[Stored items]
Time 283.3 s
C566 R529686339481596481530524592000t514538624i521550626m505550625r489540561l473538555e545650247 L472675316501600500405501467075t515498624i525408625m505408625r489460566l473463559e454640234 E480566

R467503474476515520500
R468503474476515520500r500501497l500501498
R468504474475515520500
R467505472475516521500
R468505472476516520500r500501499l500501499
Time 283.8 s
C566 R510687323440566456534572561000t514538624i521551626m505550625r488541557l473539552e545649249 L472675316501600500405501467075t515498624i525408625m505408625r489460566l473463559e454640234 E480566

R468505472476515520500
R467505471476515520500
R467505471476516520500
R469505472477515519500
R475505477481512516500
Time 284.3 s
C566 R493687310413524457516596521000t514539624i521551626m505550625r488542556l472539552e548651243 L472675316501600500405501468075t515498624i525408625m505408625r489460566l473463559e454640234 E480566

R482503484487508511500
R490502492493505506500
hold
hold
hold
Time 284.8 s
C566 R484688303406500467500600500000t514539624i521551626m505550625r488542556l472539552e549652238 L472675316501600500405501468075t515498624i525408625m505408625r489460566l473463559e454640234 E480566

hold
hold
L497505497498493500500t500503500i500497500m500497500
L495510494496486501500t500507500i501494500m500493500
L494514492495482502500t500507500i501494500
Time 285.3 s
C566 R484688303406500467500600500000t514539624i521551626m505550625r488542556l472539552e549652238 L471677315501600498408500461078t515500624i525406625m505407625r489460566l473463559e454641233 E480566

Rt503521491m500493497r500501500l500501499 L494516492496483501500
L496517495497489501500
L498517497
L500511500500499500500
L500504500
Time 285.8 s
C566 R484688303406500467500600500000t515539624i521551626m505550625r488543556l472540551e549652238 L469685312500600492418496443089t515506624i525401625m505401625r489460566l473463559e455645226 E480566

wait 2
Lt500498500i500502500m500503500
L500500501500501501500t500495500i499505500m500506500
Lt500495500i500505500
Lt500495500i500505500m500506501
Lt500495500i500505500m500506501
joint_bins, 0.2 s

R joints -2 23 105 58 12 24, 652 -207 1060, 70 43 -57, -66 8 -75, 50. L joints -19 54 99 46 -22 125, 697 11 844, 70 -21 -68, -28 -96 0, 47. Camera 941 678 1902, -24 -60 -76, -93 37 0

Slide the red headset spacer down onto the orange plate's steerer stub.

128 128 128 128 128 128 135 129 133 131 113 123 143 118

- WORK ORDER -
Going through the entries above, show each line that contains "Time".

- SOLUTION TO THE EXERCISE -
Time 283.3 s
Time 283.8 s
Time 284.3 s
Time 284.8 s
Time 285.3 s
Time 285.8 s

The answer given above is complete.